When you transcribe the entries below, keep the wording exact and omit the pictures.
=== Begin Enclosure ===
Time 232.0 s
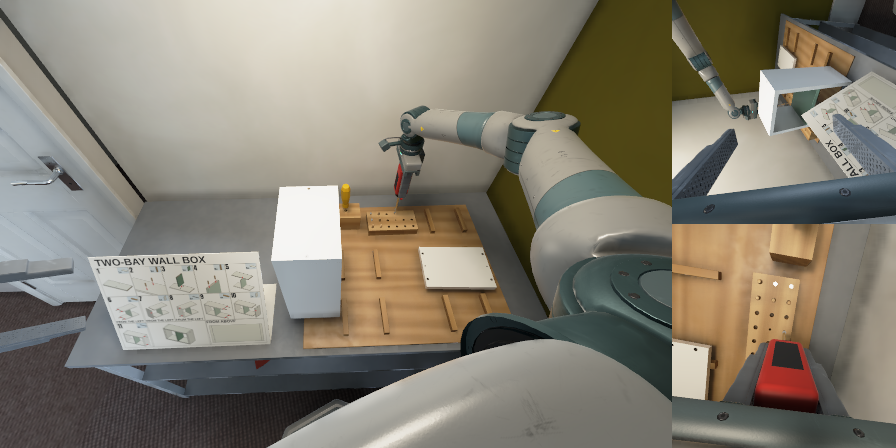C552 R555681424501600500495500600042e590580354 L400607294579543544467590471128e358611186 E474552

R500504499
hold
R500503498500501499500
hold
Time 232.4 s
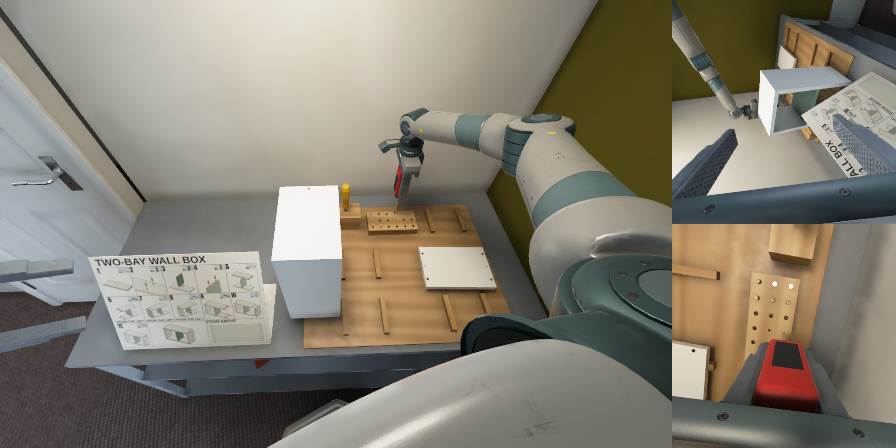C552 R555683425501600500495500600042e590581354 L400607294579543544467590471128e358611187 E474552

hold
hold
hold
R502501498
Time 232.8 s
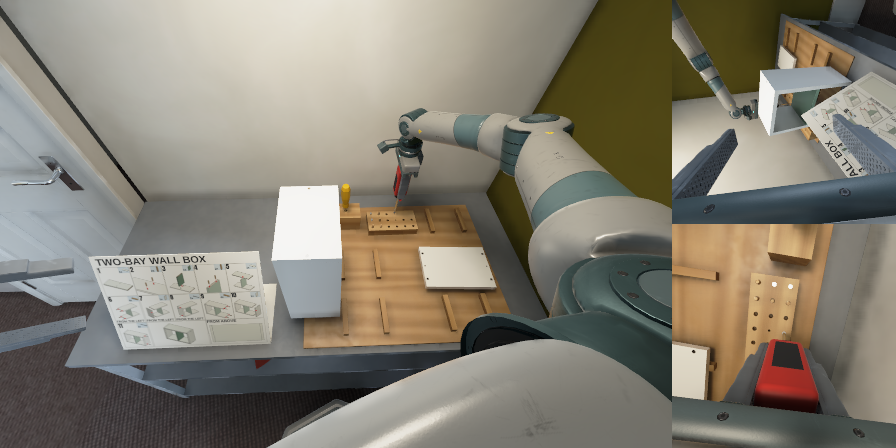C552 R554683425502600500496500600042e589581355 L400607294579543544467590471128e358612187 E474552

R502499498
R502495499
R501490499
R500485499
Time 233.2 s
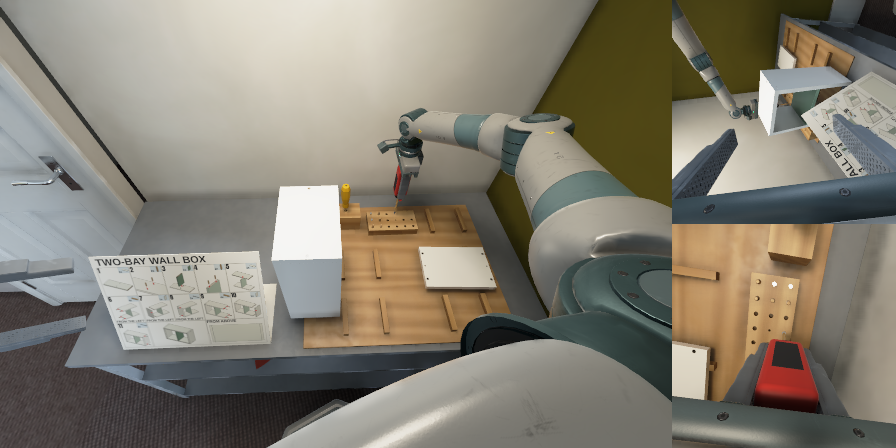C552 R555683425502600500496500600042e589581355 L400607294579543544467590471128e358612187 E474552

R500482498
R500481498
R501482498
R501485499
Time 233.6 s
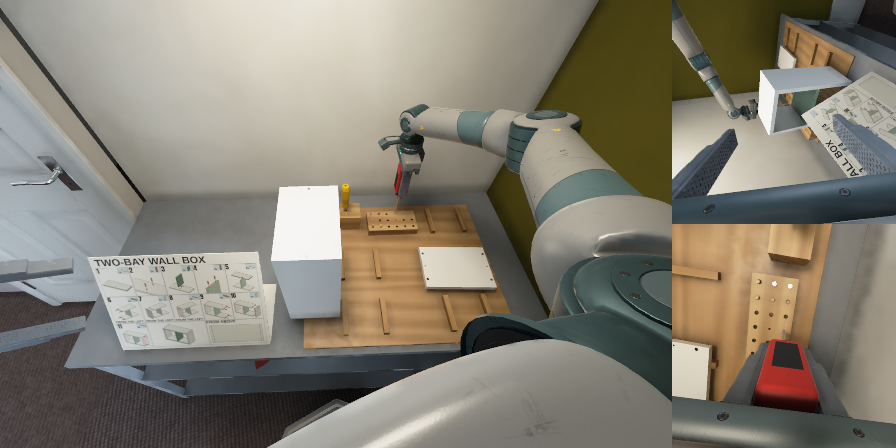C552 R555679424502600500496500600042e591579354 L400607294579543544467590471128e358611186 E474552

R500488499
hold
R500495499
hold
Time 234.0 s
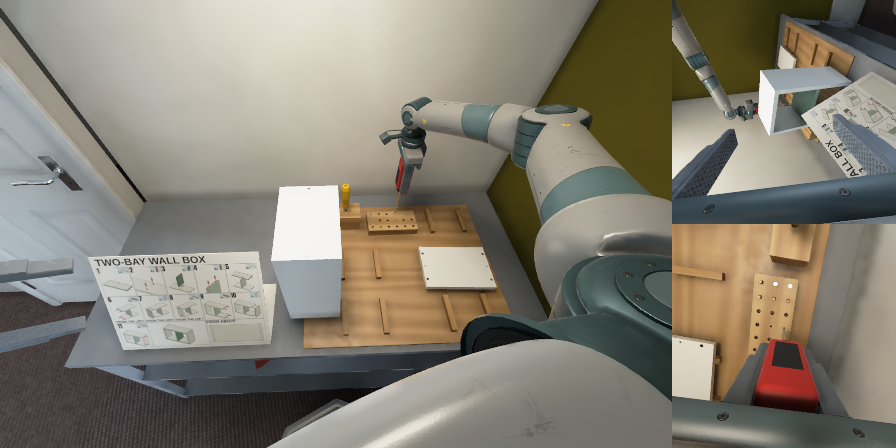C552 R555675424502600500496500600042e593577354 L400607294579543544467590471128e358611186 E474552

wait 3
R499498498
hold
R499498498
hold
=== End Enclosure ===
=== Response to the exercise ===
Time 232.0 s
C552 R555681424501600500495500600042e590580354 L400607294579543544467590471128e358611186 E474552

R500504499
hold
R500503498500501499500
hold
Time 232.4 s
C552 R555683425501600500495500600042e590581354 L400607294579543544467590471128e358611187 E474552

hold
hold
hold
R502501498
Time 232.8 s
C552 R554683425502600500496500600042e589581355 L400607294579543544467590471128e358612187 E474552

R502499498
R502495499
R501490499
R500485499
Time 233.2 s
C552 R555683425502600500496500600042e589581355 L400607294579543544467590471128e358612187 E474552

R500482498
R500481498
R501482498
R501485499
Time 233.6 s
C552 R555679424502600500496500600042e591579354 L400607294579543544467590471128e358611186 E474552

R500488499
hold
R500495499
hold
Time 234.0 s
C552 R555675424502600500496500600042e593577354 L400607294579543544467590471128e358611186 E474552

wait 3
R499498498
hold
R499498498
hold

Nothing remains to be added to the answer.